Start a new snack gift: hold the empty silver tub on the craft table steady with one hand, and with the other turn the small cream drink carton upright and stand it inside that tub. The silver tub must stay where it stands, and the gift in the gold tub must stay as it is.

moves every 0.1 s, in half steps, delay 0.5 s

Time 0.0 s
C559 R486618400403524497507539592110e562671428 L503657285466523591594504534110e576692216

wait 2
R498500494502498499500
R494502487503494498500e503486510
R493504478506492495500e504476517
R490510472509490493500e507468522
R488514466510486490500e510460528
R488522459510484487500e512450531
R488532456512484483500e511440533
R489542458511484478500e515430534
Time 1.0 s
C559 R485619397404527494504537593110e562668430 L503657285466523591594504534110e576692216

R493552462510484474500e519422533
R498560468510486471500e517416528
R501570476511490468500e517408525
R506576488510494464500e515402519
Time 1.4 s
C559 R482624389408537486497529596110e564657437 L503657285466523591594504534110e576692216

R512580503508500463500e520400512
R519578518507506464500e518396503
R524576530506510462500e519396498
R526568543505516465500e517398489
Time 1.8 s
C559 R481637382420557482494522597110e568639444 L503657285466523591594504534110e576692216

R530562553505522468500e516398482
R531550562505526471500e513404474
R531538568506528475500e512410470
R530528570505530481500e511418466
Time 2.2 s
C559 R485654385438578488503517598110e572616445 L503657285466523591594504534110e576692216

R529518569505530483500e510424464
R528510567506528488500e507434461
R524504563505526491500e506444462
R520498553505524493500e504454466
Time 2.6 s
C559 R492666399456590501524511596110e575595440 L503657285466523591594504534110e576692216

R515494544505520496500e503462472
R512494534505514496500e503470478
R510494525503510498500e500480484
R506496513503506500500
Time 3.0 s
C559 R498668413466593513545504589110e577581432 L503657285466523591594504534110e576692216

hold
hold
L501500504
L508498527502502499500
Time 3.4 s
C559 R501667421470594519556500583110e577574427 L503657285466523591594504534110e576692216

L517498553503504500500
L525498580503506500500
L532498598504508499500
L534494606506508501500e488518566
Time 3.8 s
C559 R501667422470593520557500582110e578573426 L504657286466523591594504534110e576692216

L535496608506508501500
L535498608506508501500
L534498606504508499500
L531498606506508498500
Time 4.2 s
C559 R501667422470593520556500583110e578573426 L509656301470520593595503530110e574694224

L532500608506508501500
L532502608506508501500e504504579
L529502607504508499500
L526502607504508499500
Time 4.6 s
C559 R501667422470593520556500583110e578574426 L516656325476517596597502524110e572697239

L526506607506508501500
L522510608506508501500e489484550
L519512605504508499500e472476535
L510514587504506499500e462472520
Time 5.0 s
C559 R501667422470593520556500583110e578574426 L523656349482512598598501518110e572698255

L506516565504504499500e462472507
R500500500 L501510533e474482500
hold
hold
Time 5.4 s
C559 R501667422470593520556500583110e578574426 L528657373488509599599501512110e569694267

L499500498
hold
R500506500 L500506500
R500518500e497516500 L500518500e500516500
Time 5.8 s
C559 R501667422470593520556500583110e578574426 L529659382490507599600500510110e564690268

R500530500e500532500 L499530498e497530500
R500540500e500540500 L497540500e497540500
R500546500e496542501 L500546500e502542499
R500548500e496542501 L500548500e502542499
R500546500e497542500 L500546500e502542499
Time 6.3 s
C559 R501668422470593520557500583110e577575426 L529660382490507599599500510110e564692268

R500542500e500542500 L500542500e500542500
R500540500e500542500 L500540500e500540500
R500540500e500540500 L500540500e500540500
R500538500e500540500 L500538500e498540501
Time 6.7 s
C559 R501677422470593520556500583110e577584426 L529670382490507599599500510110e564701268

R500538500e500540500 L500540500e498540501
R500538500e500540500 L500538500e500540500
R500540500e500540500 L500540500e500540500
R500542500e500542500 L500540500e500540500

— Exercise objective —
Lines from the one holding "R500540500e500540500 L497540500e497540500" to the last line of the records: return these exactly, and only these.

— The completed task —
R500540500e500540500 L497540500e497540500
R500546500e496542501 L500546500e502542499
R500548500e496542501 L500548500e502542499
R500546500e497542500 L500546500e502542499
Time 6.3 s
C559 R501668422470593520557500583110e577575426 L529660382490507599599500510110e564692268

R500542500e500542500 L500542500e500542500
R500540500e500542500 L500540500e500540500
R500540500e500540500 L500540500e500540500
R500538500e500540500 L500538500e498540501
Time 6.7 s
C559 R501677422470593520556500583110e577584426 L529670382490507599599500510110e564701268

R500538500e500540500 L500540500e498540501
R500538500e500540500 L500538500e500540500
R500540500e500540500 L500540500e500540500
R500542500e500542500 L500540500e500540500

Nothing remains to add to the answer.